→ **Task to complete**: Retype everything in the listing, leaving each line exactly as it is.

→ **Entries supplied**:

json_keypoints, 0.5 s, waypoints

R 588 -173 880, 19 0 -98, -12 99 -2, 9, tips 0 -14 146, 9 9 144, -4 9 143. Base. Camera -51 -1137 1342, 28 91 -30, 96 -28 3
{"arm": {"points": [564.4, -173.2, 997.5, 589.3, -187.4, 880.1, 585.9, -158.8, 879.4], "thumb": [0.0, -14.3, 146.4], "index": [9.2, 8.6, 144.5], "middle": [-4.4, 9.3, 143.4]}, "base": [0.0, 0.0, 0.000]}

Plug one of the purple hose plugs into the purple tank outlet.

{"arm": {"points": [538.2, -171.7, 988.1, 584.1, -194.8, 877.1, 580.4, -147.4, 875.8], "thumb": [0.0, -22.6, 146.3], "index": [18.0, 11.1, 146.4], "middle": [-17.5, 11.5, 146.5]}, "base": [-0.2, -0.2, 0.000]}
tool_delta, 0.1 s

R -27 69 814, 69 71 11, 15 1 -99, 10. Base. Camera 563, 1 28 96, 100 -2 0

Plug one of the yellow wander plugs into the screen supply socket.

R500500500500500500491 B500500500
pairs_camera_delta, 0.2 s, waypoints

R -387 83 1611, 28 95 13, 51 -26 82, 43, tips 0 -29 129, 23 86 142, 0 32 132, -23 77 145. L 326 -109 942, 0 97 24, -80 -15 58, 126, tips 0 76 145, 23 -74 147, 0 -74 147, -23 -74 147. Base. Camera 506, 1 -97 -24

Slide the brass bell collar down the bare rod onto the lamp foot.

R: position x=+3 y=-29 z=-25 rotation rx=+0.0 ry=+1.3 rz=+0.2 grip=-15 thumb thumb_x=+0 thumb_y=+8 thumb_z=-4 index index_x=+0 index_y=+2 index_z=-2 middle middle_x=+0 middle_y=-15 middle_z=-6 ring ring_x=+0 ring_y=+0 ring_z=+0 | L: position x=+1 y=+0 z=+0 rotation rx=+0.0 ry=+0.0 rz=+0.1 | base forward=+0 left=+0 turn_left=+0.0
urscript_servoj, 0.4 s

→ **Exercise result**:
json_keypoints, 0.5 s, waypoints

R 588 -173 880, 19 0 -98, -12 99 -2, 9, tips 0 -14 146, 9 9 144, -4 9 143. Base. Camera -51 -1137 1342, 28 91 -30, 96 -28 3
{"arm": {"points": [564.4, -173.2, 997.5, 589.3, -187.4, 880.1, 585.9, -158.8, 879.4], "thumb": [0.0, -14.3, 146.4], "index": [9.2, 8.6, 144.5], "middle": [-4.4, 9.3, 143.4]}, "base": [0.0, 0.0, 0.000]}

Plug one of the purple hose plugs into the purple tank outlet.

{"arm": {"points": [538.2, -171.7, 988.1, 584.1, -194.8, 877.1, 580.4, -147.4, 875.8], "thumb": [0.0, -22.6, 146.3], "index": [18.0, 11.1, 146.4], "middle": [-17.5, 11.5, 146.5]}, "base": [-0.2, -0.2, 0.000]}
tool_delta, 0.1 s

R -27 69 814, 69 71 11, 15 1 -99, 10. Base. Camera 563, 1 28 96, 100 -2 0

Plug one of the yellow wander plugs into the screen supply socket.

R500500500500500500491 B500500500
pairs_camera_delta, 0.2 s, waypoints

R -387 83 1611, 28 95 13, 51 -26 82, 43, tips 0 -29 129, 23 86 142, 0 32 132, -23 77 145. L 326 -109 942, 0 97 24, -80 -15 58, 126, tips 0 76 145, 23 -74 147, 0 -74 147, -23 -74 147. Base. Camera 506, 1 -97 -24

Slide the brass bell collar down the bare rod onto the lamp foot.

R: position x=+3 y=-29 z=-25 rotation rx=+0.0 ry=+1.3 rz=+0.2 grip=-15 thumb thumb_x=+0 thumb_y=+8 thumb_z=-4 index index_x=+0 index_y=+2 index_z=-2 middle middle_x=+0 middle_y=-15 middle_z=-6 ring ring_x=+0 ring_y=+0 ring_z=+0 | L: position x=+1 y=+0 z=+0 rotation rx=+0.0 ry=+0.0 rz=+0.1 | base forward=+0 left=+0 turn_left=+0.0
urscript_servoj, 0.4 s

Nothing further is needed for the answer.